David zauważył jak jednooki Ali odetchnął z ulgą. Najwyraźniej już wcześniej dojrzał, że łotrzyk przyszedł z kartką od handlarza, bo tylko wskazał mu skrzynię, pokazując, iż może ją zabrać. Łotrzyk skinął głową i zabrał skrzynkę, czym prędzej się oddalając. Jego ciekawość była jednak zbyt duża, aby dokładnie nie przyjrzeć się jej zawartości czy nie zbadać pod kątem drugiego dna. Przy okazji zważając na ewentualne zabezpieczenia.

Znalazł ciche spokojne miejsce i zabrał się do uważnej inspekcji skrzyni.
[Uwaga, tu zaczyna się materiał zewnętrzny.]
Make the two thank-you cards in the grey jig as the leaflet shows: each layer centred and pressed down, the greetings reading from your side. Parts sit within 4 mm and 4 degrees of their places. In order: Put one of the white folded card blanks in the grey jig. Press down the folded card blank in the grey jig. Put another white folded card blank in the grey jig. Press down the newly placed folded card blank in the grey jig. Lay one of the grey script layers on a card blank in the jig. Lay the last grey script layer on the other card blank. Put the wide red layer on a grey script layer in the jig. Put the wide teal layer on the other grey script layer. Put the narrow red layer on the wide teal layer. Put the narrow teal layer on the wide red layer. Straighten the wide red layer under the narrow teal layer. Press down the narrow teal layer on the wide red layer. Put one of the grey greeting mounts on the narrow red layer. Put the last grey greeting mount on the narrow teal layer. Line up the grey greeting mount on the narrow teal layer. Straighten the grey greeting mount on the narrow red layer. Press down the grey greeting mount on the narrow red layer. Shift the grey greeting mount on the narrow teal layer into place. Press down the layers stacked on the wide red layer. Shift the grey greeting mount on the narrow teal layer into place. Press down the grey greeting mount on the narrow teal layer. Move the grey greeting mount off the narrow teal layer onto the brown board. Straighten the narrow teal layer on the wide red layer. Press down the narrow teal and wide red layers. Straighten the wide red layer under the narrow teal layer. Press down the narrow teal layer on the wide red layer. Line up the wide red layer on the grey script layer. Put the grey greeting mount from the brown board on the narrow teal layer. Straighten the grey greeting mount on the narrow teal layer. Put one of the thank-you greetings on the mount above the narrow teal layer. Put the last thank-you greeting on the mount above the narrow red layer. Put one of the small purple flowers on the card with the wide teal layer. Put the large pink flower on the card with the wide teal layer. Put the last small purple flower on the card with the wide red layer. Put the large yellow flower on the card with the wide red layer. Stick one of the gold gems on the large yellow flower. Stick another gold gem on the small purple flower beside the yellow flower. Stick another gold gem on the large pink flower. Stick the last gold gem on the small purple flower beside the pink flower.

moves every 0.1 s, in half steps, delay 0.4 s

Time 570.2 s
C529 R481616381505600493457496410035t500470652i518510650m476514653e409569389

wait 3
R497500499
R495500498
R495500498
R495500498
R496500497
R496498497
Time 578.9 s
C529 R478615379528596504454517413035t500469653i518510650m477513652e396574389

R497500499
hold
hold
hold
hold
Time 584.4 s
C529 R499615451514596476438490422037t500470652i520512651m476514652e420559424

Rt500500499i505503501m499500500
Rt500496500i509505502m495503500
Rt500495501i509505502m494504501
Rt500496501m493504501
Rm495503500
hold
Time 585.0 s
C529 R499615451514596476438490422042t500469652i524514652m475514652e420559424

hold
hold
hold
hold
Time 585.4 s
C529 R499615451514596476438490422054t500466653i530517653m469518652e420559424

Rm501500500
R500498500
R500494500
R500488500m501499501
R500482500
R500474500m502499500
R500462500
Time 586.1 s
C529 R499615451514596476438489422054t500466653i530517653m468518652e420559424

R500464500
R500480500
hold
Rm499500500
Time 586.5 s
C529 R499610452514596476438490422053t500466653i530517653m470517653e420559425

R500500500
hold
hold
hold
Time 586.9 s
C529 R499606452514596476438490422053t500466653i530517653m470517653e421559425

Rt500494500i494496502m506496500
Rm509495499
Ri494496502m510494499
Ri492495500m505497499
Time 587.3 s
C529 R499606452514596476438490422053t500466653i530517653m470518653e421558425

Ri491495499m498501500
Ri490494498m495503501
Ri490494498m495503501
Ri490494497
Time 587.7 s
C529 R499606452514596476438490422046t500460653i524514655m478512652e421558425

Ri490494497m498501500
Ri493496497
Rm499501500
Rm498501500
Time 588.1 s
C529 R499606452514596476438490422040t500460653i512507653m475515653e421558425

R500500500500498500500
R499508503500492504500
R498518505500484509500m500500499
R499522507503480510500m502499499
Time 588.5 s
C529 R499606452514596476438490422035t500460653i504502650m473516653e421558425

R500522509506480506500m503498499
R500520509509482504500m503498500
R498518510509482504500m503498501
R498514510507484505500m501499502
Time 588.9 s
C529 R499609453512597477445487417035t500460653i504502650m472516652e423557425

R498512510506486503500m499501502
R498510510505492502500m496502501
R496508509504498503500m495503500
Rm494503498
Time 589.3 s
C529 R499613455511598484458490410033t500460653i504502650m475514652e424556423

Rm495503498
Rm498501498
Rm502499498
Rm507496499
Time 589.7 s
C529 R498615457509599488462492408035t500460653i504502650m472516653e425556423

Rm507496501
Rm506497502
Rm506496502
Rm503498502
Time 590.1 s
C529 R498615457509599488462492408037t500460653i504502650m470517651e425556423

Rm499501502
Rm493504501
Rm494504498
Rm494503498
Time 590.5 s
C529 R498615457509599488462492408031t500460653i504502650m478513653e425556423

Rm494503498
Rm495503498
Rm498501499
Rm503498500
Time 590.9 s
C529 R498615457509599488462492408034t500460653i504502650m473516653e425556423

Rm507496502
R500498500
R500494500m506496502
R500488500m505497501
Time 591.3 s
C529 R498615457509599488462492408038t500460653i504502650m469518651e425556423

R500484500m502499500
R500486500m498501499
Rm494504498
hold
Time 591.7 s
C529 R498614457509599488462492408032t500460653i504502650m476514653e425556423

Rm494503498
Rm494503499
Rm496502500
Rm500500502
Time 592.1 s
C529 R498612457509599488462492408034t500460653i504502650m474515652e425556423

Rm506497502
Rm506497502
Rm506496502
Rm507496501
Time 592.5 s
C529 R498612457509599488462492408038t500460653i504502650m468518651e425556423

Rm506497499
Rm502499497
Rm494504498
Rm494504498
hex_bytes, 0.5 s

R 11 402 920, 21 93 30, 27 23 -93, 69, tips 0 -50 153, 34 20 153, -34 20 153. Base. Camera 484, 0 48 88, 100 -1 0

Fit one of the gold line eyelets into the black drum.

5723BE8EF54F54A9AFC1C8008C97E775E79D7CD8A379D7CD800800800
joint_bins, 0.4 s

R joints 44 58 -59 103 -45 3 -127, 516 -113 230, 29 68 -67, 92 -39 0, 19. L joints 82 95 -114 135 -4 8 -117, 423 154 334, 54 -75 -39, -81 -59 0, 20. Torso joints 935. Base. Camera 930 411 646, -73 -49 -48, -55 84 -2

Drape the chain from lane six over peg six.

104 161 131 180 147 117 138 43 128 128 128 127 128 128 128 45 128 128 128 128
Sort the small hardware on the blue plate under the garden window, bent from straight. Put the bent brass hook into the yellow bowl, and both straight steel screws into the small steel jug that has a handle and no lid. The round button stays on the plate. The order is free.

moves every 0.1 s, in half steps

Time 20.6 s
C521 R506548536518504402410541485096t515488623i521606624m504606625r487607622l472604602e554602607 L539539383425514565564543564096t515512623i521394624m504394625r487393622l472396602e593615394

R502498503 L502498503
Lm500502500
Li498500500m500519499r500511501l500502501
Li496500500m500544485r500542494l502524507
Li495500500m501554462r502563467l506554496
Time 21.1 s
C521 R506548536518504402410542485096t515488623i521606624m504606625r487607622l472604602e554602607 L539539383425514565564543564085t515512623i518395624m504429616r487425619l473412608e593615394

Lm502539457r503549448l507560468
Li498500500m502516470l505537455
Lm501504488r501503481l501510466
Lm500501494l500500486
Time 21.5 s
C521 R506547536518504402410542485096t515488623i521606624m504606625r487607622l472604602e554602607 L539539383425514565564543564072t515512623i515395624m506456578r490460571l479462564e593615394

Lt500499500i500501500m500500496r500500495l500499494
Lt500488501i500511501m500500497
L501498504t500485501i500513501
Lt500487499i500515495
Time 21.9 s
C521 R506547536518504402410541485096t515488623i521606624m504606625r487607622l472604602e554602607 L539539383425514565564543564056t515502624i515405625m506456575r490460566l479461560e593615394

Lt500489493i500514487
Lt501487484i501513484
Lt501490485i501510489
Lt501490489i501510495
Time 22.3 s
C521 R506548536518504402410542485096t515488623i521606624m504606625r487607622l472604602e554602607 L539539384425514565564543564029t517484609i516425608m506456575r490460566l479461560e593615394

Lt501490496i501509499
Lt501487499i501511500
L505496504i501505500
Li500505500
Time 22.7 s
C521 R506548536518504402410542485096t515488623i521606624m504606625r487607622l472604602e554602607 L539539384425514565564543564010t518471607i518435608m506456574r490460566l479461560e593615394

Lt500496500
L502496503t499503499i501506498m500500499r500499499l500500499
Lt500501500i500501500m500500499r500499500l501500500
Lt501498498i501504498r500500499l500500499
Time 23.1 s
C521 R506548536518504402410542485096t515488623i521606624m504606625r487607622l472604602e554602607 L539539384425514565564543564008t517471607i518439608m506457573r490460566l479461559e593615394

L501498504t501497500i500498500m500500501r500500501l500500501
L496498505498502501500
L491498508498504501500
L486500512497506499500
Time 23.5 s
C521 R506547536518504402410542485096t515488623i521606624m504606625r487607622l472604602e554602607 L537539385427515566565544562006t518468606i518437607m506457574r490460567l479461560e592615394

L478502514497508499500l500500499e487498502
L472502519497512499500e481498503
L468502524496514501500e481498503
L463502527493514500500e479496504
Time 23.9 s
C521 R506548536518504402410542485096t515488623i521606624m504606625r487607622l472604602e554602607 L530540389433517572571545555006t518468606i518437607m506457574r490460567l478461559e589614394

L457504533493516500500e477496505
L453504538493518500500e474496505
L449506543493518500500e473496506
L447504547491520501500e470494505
Większość z niej faktycznie wypełniona była szczelnie ciężkimi twardymi orzechami. Im głębiej wsadzało się w nie rękę tym większy stawiały opór. W końcu łotrzyk zauważył jednak podwójne dno. Wyjął je i obejrzał, dostrzegając, że od góry pokryte było połówkami orzechów, tak że ciężko było wyczuć pod nimi samą deskę. Na dnie poza 15toma strzałami dojrzał też dwa zwinięte zapieczętowane papirusy i wisiorek przedstawiający przebitego gwoździem żuka, był tam też woreczek z egzotycznie wyglądającymi, przedziurawionymi w środku monetami. Domyślił się szybko kilku rzeczy, ale nie miał czasu na przeglądanie papirusów. I prawdę mówiąc nie miał też ochoty. Zostawił wszystkie te rzeczy, wiedząc tylko, że od kupca zażyczy sobie wszystkich znajdujących się w kufrze strzał. Wziął też jedną z tych dziwnych monet, zastanawiając się, czy są zwyczajnymi pieniędzmi w ich kraju. Resztę schował tak, jak była wcześniej i poszedł do kupca.

Osirioński handlarz nadal stał na swoim miejscu. Rozpromienił się gdy tylko ujrzał łotrzyka niosącego skrzynię.
- Zaprawdę wnosisz dziś słońce w pochmurny żywot starego tułacza, przyjacielu! - rzekł serdecznie, zwalniając miejsce na stole - Jeśli możesz to proszę stań tutaj - wskazał mu miejsce, tak by zasłaniał skrzynię. - A ja wyjmę strzały, które ci obiecałem.
- Wyjmij wszystkie, które tam są. To moja zapłata za pomoc. Gdybym się tam nie pojawił kontrola byłaby znacznie bardziej szczegółowa, lub... nie byłoby jej w ogóle, jeśli wiesz o czym mówię. Nie próbuj też żadnych sztuczek i nie próbuj sięgać po nic innego od strzał.
Wskazał gestem na sztylet. Nie miał pojęcia, czy kupiec nie chciałby użyć choćby tego wisiorka, aby pozbyć się świadka. Przysunął się bliżej niż chciał sprzedawca i patrzył mu na ręce.
Osiriończyk uniósł brew w zdziwieniu, uśmiechnął się jednak tylko uprzejmie i zaczął ostrożnie podważać denko, przesypując na bok orzechy. W końcu wyciągnął ze środka strzały owijając je zręcznym i nadzwyczaj sprawnym ruchem w kawałek materiału. Jeśli coś kombinował, to łotrzyk nie był w stanie tego zauważyć.

Na twarzy handlarza znów pojawił się szeroki uśmiech wyglądający na zupełnie szczery i serdeczny.
- Dziękuję, za twoją pomoc, przyjacielu. Niechaj łuskonodzy Wadjet i Apep obdarzą cię długim życiem i szybką śmiercią.
David skinął mu głową, schował strzały i oddalił się. W swoim czasie będzie musiał zapytać jakiegoś znawce o to, co nabył.